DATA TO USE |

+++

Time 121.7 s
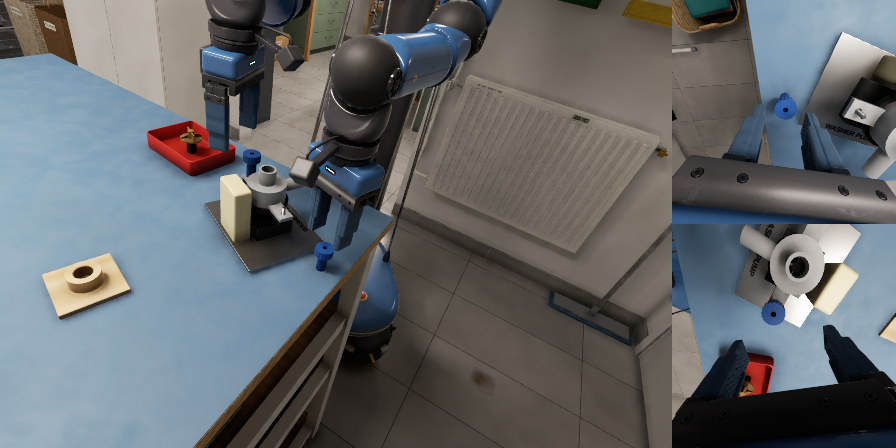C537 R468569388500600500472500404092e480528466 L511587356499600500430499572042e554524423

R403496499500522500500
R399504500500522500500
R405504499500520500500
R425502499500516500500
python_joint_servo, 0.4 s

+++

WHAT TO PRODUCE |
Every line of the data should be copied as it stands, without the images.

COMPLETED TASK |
Time 121.7 s
C537 R468569388500600500472500404092e480528466 L511587356499600500430499572042e554524423

R403496499500522500500
R399504500500522500500
R405504499500520500500
R425502499500516500500
python_joint_servo, 0.4 s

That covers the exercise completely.